Germany players covered their mouths with their hands and donned rainbow stripes on their jerseys and warm-up boots in a blatant declaration of disobedience to FIFA ahead of the Group E match against Japan.
Their message was reinforced by German Interior Minister Nancy Feiser, who also wore the OneLove armband, which promotes tolerance, diversity and LGBTQ+ rights, as she sat next to FIFA President Gianni Infantino.

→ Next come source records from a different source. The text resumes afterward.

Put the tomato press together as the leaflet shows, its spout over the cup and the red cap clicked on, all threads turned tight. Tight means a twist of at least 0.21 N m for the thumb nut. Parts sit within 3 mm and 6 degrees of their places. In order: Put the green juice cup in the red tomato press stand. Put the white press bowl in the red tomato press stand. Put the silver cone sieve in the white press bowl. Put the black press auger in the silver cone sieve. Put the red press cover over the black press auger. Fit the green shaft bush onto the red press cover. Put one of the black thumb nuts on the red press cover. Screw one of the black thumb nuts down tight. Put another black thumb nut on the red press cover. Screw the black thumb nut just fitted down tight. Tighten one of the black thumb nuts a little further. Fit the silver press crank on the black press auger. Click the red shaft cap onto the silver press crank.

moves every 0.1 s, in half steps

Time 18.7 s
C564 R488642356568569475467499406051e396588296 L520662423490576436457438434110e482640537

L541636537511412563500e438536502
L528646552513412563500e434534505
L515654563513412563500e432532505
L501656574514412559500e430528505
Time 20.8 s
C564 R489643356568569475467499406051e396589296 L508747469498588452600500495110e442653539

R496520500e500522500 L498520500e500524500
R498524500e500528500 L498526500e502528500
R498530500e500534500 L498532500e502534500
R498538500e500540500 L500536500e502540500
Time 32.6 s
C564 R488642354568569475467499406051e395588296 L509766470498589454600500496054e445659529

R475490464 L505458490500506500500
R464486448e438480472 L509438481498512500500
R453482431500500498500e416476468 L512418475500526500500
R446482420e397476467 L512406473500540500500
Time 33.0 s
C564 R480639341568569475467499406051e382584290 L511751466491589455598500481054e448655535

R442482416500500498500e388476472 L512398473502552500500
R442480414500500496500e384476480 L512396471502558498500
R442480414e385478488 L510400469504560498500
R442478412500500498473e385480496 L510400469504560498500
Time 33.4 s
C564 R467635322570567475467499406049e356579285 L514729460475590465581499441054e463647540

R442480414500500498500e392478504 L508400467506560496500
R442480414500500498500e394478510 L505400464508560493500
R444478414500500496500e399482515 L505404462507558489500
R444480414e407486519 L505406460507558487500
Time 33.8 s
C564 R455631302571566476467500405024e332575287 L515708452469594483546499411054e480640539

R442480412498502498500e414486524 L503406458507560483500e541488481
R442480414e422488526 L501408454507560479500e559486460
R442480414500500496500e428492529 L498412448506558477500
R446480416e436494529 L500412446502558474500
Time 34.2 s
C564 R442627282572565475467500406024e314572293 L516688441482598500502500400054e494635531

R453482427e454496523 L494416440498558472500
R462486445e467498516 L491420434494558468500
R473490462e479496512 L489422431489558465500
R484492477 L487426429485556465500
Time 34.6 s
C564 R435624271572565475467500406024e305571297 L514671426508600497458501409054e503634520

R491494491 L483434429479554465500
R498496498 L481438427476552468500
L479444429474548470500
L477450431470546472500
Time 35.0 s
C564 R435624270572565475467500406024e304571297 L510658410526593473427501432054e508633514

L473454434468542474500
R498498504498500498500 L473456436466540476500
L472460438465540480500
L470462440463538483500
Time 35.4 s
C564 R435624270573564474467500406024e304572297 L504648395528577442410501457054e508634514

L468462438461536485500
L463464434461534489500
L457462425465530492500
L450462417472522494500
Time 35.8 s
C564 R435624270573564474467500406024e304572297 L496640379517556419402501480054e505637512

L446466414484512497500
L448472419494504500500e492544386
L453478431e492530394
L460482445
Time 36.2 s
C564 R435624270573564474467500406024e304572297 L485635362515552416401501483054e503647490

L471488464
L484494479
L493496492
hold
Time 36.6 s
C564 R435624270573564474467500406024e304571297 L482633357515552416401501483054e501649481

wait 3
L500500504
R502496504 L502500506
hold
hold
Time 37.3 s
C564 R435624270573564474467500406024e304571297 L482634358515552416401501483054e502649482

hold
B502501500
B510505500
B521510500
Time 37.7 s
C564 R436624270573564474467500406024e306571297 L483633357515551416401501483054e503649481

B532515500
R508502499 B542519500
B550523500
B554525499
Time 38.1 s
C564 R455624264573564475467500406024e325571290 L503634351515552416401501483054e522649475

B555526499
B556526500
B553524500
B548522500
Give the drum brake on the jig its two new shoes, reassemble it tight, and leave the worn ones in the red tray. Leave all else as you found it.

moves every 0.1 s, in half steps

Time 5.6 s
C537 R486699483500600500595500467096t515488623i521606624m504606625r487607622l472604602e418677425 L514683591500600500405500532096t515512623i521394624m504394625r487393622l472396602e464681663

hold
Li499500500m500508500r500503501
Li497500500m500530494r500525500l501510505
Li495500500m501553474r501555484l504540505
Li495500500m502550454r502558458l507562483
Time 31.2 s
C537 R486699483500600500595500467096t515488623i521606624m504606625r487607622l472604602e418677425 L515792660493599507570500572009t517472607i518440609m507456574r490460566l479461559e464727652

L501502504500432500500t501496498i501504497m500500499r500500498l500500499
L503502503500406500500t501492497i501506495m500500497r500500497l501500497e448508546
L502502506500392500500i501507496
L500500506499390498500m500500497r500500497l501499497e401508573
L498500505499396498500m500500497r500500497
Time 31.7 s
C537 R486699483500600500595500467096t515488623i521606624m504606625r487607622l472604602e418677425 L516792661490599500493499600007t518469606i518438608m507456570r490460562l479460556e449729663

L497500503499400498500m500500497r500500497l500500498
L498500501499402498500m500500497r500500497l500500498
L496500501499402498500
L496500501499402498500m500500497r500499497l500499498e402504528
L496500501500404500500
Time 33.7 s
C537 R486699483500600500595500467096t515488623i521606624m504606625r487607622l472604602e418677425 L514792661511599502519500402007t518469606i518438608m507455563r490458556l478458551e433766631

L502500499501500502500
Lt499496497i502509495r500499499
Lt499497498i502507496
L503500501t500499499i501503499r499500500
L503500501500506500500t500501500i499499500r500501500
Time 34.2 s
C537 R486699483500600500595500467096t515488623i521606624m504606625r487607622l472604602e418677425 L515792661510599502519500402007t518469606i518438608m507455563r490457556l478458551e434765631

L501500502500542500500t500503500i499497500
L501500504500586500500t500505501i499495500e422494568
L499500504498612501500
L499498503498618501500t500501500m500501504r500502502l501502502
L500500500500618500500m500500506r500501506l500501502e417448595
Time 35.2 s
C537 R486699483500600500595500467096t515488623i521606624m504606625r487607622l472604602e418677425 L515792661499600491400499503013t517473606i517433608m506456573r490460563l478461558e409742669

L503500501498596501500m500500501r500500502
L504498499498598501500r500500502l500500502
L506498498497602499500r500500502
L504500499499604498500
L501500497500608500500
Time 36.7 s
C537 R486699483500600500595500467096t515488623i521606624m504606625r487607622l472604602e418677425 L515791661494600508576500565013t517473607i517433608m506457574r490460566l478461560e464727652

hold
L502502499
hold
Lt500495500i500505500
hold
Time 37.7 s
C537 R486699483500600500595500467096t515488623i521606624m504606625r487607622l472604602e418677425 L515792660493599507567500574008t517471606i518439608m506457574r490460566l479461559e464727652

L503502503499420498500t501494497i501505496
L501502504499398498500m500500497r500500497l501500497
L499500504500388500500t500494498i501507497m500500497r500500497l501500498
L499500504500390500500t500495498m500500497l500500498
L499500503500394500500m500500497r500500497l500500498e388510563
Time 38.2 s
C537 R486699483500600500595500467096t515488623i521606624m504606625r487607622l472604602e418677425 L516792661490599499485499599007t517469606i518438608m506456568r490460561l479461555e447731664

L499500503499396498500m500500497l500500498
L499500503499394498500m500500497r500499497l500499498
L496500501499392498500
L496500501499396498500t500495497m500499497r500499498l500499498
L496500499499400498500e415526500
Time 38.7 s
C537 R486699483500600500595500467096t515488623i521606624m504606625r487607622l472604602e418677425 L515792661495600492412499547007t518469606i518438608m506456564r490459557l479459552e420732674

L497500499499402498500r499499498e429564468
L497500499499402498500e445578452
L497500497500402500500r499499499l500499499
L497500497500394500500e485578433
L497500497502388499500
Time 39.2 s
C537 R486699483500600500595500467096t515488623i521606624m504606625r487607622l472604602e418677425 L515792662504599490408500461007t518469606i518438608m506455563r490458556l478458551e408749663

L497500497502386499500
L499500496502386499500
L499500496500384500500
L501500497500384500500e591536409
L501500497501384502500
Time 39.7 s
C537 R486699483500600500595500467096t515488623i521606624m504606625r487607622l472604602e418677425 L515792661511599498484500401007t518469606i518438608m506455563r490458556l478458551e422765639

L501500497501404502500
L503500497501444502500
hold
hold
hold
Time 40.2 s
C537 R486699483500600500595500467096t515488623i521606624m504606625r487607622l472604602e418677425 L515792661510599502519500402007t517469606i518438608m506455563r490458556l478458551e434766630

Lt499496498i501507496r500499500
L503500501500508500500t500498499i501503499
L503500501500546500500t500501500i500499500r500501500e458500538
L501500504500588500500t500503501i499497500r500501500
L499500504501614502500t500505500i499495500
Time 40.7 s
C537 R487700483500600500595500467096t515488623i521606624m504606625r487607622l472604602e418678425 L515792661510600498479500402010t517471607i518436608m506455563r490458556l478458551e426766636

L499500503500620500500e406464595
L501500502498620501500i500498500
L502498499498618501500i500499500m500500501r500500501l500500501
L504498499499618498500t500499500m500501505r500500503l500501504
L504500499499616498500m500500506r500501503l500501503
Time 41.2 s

Germany is one of seven countries, including England and Wales, that have been banned by FIFA from wearing an armband and have been warned they will face sporting sanctions if they defy football’s governing body.
In a powerful statement released shortly after the start of the game, the German Football Association warned FIFA: “To deny us an armband is the same as denying us the right to vote. We stand our ground.”
It added: “We wanted to use our captaincy to uphold the values we share in the German national team: diversity and mutual respect. Together with other nations, we wanted our voice to be heard.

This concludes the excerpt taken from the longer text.